“Okay, sure. Good luck with that,” he scoffed.
He’d been annoyed by Scar from the moment they first met. He was a bully, thief, murderer, and a miserable jerk who blamed everyone but himself for his problems.
Silence stood between them.
“How do you know those killers on the roof aren’t still hunting us?” he asked, stalling without admitting it.
“Don’t care. I beat ’em once, ain’t no thing to do it again.”
The scrape of wood, and rush of cold air hitting his face, revealed the door was opening.
“You’re a fool,” he told Scar.
“Stay here, turn yourself in, become a farm hand, whatever. I don’t care.”
The shape that was Scar disappeared through the bright block before it went dark again.
Gage sat with the sound of Scar leaving and let it infuriate him for a long moment.
He flipped open the phone—the glare causing pain to pulse in the center of his forehead—and began clumsily swiping and jabbing at the screen.
He took deep breaths to quench the panic and waited.
With all the trauma the Ravens had inflicted on him, one thing they gave him from all those injections that he appreciated was enhanced strength, the feeling of invincibility, increased stamina, and a sharpened analytical instinct that accelerated his reaction time.
I got this.
There was but one name he could think of that would come through for him, no matter what, no questions asked.
He tried to recall his friend’s number and hit a blank wall.
He whispered combinations in his mind until one finally echoed true.
Of course the keypad was familiar, but he failed the first fifty or more tries. He just had to steady himself.

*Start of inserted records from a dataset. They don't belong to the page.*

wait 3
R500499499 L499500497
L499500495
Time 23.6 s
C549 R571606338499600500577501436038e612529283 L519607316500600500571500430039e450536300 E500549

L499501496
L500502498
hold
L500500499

He missed over and over before growling and forcing his hands to be still. Then he tried again.
Two numbers. Three. Backspace. Start over.
Did that for at least an hour. Then the line rang.
He held the phone to his ear and listened to his own breath and the rush of his pulse.
Ring.
He swallowed.
Ring.
Click.
“Yo?”
His best friend’s voice was laden with sleep and distorted by the fuzz of cheap cell service, but he knew it was him.
“Roz,” he said, damn near breaking. “It’s me.”
Silence blared on the other end before his friend whispered his name as if it was a forbidden secret.